Αποδοτική επεξεργασία ερωτημάτων κατάταξης στο map / reduce

View/ Open
Abstract
The present Thesis aims to process efficiently ranked queries (also known as Top-K) by the Map/Reduce method. In applications that manage huge volumes of data, the execution of computations or Top-K queries must be carried out in a distributed way, as well as with parallel processing so that it will be quick and efficient. In order to achieve that, the Hadoop system and the Map/Reduce programming model were used in distributed environments. The major advantages of Hadoop in the development of distributed applications is the parallel data processing in a set of cluster nodes, as well as the capability to manage machine failures, while the system detects the tasks that have failed and reroutes them to other nodes of the cluster.

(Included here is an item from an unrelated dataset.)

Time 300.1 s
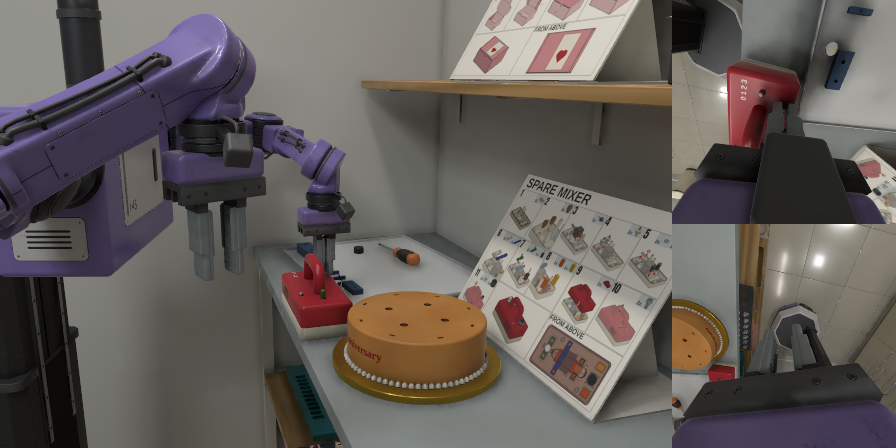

In this way, the reliability is ensured in terms of software and it does not depend on the quality of the hardware. However, the most important shortcoming of the Map/Reduce in cases of ranked queries (Top-K) is that in order to extract the final result, it is obliged to read the whole amount of data, a procedure that is not efficient at all. This study, through the experimental part and the execution of three different algorithms, aims to show the disadvantages of the default operation of the Map/Reduce programming model in Top-K queries, as well as the recommended solution and the effective processing of such query types. Two of the major shortcomings that occur will be managed, namely the Early Termination and the Load Balancing.